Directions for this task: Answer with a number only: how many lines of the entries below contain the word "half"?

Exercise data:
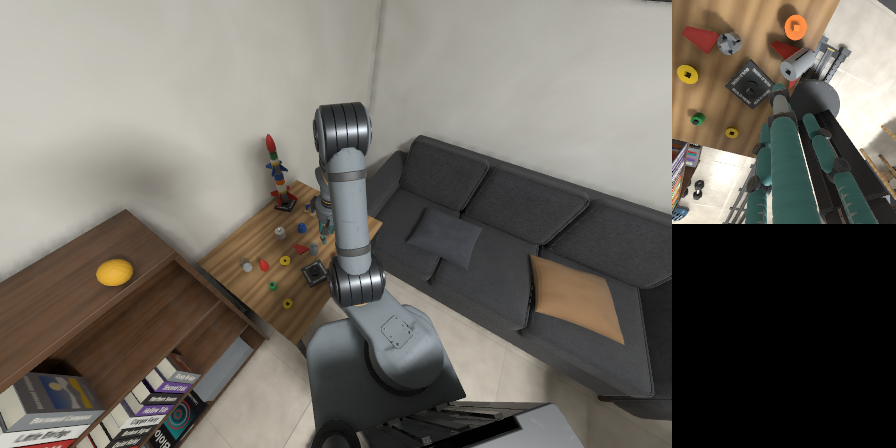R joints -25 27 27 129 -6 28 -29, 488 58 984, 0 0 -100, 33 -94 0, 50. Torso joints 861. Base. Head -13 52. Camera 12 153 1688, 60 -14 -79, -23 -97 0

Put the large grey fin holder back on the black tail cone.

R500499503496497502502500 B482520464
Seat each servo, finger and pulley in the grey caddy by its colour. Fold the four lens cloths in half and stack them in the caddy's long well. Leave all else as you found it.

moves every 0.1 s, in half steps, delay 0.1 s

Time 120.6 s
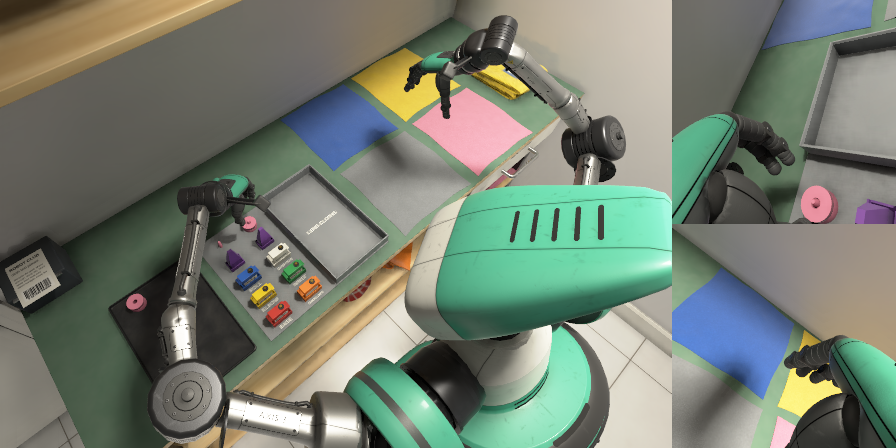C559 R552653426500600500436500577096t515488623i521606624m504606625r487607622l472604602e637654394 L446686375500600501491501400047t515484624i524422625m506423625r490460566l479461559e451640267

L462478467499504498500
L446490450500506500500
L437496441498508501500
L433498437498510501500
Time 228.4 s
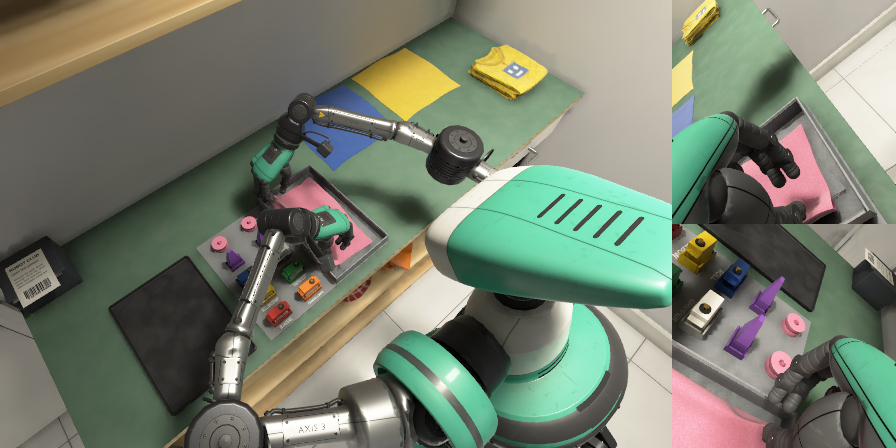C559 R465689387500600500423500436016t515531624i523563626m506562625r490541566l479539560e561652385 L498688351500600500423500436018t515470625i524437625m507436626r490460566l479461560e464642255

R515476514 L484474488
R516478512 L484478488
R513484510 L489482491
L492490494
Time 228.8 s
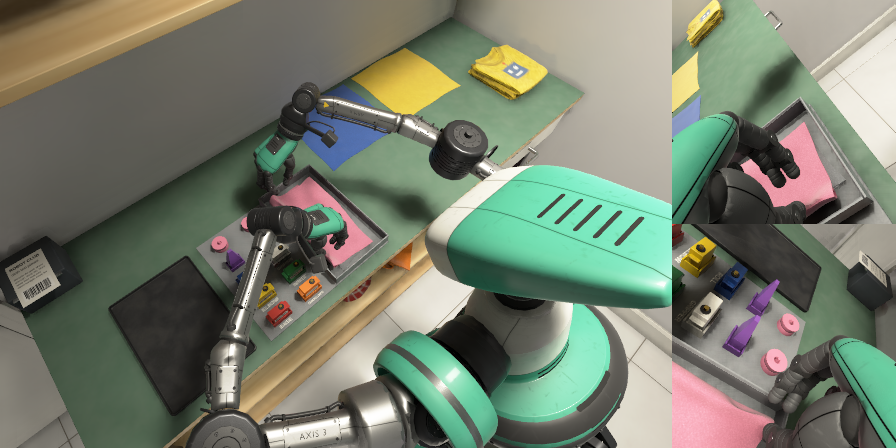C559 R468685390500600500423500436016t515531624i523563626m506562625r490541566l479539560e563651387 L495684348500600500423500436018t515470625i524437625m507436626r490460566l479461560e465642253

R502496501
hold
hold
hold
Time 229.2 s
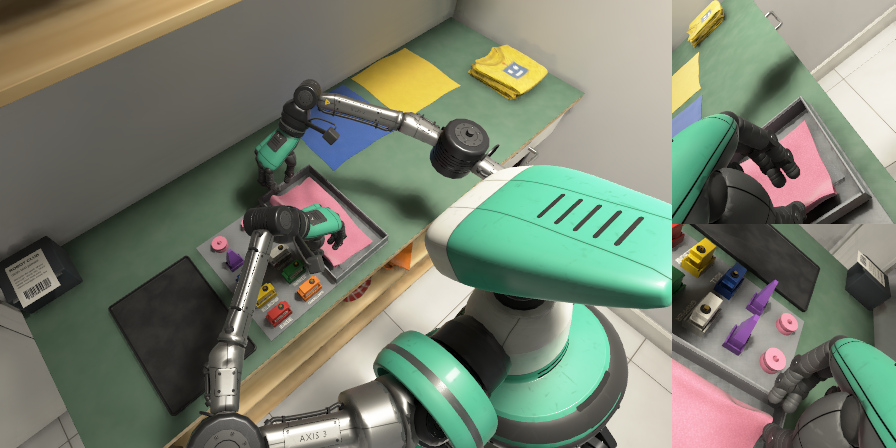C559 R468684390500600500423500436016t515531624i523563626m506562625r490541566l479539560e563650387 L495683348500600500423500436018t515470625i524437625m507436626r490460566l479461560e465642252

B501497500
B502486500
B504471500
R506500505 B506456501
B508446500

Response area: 2